Derivation of verbs by suffixes is less common in English. The most common verbal suffixes are usually added to:

a) adjectival bases:

-fy/-ify: to falsify, to purify;

-en: to widen, to shorten;

b) nominal bases:

-ize, -ise: to cryslalize, to patronise;

Some verbs are derived by conversion – an affixless way of word formation. Such verbs look simple and usually denote ‘an action highly characteristic of the object’ (to monkey, to fool), ‘an action with the object’ (to knife, to water), ‘an acquisition or deprivation of the object’ (to milk, to dust, to fish) or ‘an action leading to a certain state or quality’ (to empty, to dirty, to clean).

3. Complex verbs (give up, outgrow) are viewed as phrasal or composite verbs.

A phrasal verb is a multi-word verb consisting of a verb followed by one or more particles and having a meaning larger than the meaning of each of its constituent (drink up 'выпить до дна', put up with 'примириться').

Some phrasal verbs are used in sentences without a direct object: You have to stay up late tonight.
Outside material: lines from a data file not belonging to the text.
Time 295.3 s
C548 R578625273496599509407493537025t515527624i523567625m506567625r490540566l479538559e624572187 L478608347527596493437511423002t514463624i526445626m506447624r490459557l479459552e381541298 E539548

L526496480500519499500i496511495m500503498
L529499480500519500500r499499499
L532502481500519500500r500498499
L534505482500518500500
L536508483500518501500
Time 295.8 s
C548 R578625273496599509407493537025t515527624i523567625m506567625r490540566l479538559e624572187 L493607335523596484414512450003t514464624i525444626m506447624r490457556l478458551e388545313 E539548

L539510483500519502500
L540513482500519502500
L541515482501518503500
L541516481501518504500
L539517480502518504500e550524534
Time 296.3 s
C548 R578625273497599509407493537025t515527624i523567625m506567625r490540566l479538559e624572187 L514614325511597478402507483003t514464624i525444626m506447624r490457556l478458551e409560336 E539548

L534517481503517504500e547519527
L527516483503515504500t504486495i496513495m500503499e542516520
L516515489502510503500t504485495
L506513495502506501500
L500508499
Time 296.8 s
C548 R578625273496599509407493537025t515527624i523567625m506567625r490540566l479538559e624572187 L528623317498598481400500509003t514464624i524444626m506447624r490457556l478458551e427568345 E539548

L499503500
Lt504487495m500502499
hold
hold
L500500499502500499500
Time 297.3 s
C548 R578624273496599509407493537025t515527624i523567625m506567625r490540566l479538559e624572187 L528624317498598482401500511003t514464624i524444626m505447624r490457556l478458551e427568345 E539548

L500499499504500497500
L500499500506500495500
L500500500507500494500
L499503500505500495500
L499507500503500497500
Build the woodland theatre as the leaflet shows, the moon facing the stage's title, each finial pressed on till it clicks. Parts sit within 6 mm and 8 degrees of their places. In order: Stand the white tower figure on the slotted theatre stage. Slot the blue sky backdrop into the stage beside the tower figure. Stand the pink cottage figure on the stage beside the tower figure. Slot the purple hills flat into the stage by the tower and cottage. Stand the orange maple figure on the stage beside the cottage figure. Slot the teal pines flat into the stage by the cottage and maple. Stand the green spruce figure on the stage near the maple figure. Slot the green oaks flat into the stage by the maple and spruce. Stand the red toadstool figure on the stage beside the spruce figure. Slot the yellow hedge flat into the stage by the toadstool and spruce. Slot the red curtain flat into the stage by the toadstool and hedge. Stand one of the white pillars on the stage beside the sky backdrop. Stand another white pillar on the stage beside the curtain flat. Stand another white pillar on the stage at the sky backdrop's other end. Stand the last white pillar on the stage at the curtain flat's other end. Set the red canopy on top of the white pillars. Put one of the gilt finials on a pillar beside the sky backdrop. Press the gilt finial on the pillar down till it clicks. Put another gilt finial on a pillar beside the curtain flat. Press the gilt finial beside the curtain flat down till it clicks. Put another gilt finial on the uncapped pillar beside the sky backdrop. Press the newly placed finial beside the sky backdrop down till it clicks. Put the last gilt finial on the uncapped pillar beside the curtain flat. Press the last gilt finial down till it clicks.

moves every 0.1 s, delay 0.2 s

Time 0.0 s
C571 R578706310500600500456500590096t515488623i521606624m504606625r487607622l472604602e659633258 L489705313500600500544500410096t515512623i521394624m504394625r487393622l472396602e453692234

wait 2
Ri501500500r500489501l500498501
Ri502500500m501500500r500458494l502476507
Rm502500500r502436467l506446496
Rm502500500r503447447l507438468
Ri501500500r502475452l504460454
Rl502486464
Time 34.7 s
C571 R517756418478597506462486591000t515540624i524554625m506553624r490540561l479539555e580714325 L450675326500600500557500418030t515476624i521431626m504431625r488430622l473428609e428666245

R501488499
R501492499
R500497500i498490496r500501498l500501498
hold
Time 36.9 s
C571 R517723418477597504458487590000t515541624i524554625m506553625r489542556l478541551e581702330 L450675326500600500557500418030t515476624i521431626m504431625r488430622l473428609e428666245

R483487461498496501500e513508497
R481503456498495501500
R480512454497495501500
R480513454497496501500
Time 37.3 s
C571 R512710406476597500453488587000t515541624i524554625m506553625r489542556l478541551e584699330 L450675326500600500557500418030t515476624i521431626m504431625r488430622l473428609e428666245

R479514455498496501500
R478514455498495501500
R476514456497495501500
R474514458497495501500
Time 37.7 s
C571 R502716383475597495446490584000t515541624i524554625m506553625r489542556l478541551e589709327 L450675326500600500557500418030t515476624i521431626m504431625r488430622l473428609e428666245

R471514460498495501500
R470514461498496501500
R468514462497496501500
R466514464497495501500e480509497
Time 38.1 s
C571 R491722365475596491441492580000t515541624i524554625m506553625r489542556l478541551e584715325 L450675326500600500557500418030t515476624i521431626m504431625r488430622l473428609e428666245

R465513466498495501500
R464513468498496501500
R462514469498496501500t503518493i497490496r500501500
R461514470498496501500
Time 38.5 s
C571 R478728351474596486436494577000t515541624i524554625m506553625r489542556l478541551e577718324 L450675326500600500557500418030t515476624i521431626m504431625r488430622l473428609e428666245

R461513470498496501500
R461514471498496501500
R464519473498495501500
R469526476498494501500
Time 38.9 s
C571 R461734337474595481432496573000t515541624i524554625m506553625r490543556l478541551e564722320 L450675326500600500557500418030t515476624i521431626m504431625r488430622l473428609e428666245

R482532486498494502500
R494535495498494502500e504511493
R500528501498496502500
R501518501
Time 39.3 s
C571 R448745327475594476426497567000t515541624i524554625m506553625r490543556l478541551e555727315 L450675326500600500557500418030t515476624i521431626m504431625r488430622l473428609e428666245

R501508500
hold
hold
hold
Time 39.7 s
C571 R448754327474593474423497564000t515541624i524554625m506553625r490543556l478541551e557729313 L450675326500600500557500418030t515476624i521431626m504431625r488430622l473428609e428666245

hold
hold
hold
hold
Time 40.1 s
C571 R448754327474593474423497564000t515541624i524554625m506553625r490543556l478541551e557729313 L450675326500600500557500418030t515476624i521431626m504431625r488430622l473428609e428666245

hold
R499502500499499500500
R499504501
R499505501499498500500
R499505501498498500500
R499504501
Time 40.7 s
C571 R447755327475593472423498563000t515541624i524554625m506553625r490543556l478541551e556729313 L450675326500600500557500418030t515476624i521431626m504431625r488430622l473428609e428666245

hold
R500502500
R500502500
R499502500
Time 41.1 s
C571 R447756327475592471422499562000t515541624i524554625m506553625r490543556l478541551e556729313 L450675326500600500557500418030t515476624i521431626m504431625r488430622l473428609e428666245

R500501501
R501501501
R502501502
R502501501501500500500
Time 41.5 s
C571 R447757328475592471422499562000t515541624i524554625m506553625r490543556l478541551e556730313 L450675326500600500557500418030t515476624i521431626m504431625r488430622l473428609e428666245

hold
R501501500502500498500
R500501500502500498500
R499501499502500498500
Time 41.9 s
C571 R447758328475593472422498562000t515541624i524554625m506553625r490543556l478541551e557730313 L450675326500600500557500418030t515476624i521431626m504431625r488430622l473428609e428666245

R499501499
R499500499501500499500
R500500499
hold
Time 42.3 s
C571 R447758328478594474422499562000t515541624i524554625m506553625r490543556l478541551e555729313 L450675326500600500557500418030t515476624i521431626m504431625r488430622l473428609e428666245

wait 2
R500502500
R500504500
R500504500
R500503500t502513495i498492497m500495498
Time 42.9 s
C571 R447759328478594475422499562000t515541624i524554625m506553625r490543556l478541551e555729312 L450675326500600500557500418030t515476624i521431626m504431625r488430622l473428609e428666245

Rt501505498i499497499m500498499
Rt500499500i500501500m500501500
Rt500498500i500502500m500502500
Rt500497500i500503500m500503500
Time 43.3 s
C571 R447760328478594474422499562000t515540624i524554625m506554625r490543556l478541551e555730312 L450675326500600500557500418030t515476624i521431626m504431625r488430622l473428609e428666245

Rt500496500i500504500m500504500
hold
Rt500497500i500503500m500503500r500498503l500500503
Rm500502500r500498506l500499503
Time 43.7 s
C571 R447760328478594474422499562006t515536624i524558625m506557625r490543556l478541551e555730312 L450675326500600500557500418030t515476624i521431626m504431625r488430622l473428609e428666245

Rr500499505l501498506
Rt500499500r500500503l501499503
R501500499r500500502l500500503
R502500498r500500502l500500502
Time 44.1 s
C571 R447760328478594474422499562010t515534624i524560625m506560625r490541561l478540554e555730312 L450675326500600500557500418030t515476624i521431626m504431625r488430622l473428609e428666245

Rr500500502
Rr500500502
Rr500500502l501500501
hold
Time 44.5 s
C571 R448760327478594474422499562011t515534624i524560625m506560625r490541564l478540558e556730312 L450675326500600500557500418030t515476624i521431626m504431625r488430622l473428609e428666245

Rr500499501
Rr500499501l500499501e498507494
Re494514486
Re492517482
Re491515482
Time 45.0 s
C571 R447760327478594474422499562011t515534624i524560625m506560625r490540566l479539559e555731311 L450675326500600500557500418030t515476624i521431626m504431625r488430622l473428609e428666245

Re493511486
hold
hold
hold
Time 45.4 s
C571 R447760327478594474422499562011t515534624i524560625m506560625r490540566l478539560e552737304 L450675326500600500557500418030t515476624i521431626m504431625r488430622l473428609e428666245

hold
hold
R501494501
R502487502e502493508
Some phrasal verbs may be followed by a noun or pronoun: He looked after the baby. He looked after him.

Some verbs in phrasal constructions may be followed by a noun or pronoun and then by a particle: He answered John back. He answered him back.

The number of phrasal verbs in English has remarkably grown in the last century. They constitute one of the most distinctive features of English grammar. There are thousands of them now and they require a lot of memory work on the part of a learner. (Some of them are presented in Unit 7, § 8 in this book.)

As for compound verbs, the situation is rather complicated.

Some verbs as outgrow, overflow, snowball, or housekeep are often called compound. But many other scholars deny word compounding in verbs and view such verbs either derivatives either by means of prefixation (outgrow, overflow), conversion (to snowball (v) from a snowball (n)) or back-formation (housekeep (v) from housekeeper (n)).